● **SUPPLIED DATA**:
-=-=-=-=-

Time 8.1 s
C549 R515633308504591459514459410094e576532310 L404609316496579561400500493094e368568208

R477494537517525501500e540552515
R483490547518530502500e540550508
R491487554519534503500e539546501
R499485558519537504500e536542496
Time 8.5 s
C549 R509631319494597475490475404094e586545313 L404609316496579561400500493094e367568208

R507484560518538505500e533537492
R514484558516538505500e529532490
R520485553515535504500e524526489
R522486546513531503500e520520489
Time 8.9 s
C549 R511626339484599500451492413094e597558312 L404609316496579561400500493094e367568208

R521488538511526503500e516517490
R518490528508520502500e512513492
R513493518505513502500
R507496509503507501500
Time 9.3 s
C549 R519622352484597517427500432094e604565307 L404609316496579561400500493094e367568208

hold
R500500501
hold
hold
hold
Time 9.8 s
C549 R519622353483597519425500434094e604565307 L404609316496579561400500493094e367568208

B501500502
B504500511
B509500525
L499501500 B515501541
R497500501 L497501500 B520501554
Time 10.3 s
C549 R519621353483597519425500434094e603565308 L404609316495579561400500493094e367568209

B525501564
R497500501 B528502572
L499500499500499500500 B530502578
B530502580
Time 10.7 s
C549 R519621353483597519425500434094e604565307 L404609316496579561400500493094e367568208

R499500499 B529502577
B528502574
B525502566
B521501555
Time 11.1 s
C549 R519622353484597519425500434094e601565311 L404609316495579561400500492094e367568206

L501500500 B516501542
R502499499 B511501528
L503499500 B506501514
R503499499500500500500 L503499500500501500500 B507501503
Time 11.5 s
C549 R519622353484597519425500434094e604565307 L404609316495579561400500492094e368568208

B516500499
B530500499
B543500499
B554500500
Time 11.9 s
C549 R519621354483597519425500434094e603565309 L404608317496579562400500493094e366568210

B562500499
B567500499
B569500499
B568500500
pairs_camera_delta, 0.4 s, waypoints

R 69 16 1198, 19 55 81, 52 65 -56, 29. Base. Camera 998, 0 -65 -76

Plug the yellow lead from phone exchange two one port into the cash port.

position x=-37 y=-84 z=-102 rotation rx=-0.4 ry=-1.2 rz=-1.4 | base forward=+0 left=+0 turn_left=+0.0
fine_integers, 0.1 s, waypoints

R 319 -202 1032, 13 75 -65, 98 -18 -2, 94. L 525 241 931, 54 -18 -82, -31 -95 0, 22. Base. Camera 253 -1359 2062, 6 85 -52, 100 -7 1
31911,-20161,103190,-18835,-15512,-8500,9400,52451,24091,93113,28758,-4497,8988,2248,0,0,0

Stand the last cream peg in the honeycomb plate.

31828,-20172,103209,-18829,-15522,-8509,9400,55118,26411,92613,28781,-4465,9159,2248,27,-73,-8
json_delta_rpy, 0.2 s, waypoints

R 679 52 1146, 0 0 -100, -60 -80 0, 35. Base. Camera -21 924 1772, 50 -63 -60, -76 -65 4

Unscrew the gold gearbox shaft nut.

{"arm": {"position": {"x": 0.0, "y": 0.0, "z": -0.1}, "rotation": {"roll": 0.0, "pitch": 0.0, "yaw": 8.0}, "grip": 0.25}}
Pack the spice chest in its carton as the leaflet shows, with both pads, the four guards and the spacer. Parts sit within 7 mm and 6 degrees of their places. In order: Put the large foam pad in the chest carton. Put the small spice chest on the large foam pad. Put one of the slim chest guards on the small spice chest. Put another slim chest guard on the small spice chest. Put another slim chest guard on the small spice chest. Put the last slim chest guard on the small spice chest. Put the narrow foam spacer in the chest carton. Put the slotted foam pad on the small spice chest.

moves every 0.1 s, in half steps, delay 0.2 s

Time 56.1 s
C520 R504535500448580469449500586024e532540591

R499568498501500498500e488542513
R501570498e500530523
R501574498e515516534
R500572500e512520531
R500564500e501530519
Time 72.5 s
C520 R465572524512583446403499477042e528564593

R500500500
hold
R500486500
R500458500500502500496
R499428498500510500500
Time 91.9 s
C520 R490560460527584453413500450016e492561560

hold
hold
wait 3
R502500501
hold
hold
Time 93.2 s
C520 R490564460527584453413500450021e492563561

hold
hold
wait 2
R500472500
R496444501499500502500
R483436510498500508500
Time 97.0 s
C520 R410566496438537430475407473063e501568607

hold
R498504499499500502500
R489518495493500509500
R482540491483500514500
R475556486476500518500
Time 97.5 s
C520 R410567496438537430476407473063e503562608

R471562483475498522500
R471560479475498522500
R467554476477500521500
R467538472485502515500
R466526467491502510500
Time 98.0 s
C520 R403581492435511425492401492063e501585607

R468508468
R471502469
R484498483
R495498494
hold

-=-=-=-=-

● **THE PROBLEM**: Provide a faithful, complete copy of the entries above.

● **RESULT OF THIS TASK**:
Time 8.1 s
C549 R515633308504591459514459410094e576532310 L404609316496579561400500493094e368568208

R477494537517525501500e540552515
R483490547518530502500e540550508
R491487554519534503500e539546501
R499485558519537504500e536542496
Time 8.5 s
C549 R509631319494597475490475404094e586545313 L404609316496579561400500493094e367568208

R507484560518538505500e533537492
R514484558516538505500e529532490
R520485553515535504500e524526489
R522486546513531503500e520520489
Time 8.9 s
C549 R511626339484599500451492413094e597558312 L404609316496579561400500493094e367568208

R521488538511526503500e516517490
R518490528508520502500e512513492
R513493518505513502500
R507496509503507501500
Time 9.3 s
C549 R519622352484597517427500432094e604565307 L404609316496579561400500493094e367568208

hold
R500500501
hold
hold
hold
Time 9.8 s
C549 R519622353483597519425500434094e604565307 L404609316496579561400500493094e367568208

B501500502
B504500511
B509500525
L499501500 B515501541
R497500501 L497501500 B520501554
Time 10.3 s
C549 R519621353483597519425500434094e603565308 L404609316495579561400500493094e367568209

B525501564
R497500501 B528502572
L499500499500499500500 B530502578
B530502580
Time 10.7 s
C549 R519621353483597519425500434094e604565307 L404609316496579561400500493094e367568208

R499500499 B529502577
B528502574
B525502566
B521501555
Time 11.1 s
C549 R519622353484597519425500434094e601565311 L404609316495579561400500492094e367568206

L501500500 B516501542
R502499499 B511501528
L503499500 B506501514
R503499499500500500500 L503499500500501500500 B507501503
Time 11.5 s
C549 R519622353484597519425500434094e604565307 L404609316495579561400500492094e368568208

B516500499
B530500499
B543500499
B554500500
Time 11.9 s
C549 R519621354483597519425500434094e603565309 L404608317496579562400500493094e366568210

B562500499
B567500499
B569500499
B568500500
pairs_camera_delta, 0.4 s, waypoints

R 69 16 1198, 19 55 81, 52 65 -56, 29. Base. Camera 998, 0 -65 -76

Plug the yellow lead from phone exchange two one port into the cash port.

position x=-37 y=-84 z=-102 rotation rx=-0.4 ry=-1.2 rz=-1.4 | base forward=+0 left=+0 turn_left=+0.0
fine_integers, 0.1 s, waypoints

R 319 -202 1032, 13 75 -65, 98 -18 -2, 94. L 525 241 931, 54 -18 -82, -31 -95 0, 22. Base. Camera 253 -1359 2062, 6 85 -52, 100 -7 1
31911,-20161,103190,-18835,-15512,-8500,9400,52451,24091,93113,28758,-4497,8988,2248,0,0,0

Stand the last cream peg in the honeycomb plate.

31828,-20172,103209,-18829,-15522,-8509,9400,55118,26411,92613,28781,-4465,9159,2248,27,-73,-8
json_delta_rpy, 0.2 s, waypoints

R 679 52 1146, 0 0 -100, -60 -80 0, 35. Base. Camera -21 924 1772, 50 -63 -60, -76 -65 4

Unscrew the gold gearbox shaft nut.

{"arm": {"position": {"x": 0.0, "y": 0.0, "z": -0.1}, "rotation": {"roll": 0.0, "pitch": 0.0, "yaw": 8.0}, "grip": 0.25}}
Pack the spice chest in its carton as the leaflet shows, with both pads, the four guards and the spacer. Parts sit within 7 mm and 6 degrees of their places. In order: Put the large foam pad in the chest carton. Put the small spice chest on the large foam pad. Put one of the slim chest guards on the small spice chest. Put another slim chest guard on the small spice chest. Put another slim chest guard on the small spice chest. Put the last slim chest guard on the small spice chest. Put the narrow foam spacer in the chest carton. Put the slotted foam pad on the small spice chest.

moves every 0.1 s, in half steps, delay 0.2 s

Time 56.1 s
C520 R504535500448580469449500586024e532540591

R499568498501500498500e488542513
R501570498e500530523
R501574498e515516534
R500572500e512520531
R500564500e501530519
Time 72.5 s
C520 R465572524512583446403499477042e528564593

R500500500
hold
R500486500
R500458500500502500496
R499428498500510500500
Time 91.9 s
C520 R490560460527584453413500450016e492561560

hold
hold
wait 3
R502500501
hold
hold
Time 93.2 s
C520 R490564460527584453413500450021e492563561

hold
hold
wait 2
R500472500
R496444501499500502500
R483436510498500508500
Time 97.0 s
C520 R410566496438537430475407473063e501568607

hold
R498504499499500502500
R489518495493500509500
R482540491483500514500
R475556486476500518500
Time 97.5 s
C520 R410567496438537430476407473063e503562608

R471562483475498522500
R471560479475498522500
R467554476477500521500
R467538472485502515500
R466526467491502510500
Time 98.0 s
C520 R403581492435511425492401492063e501585607

R468508468
R471502469
R484498483
R495498494
hold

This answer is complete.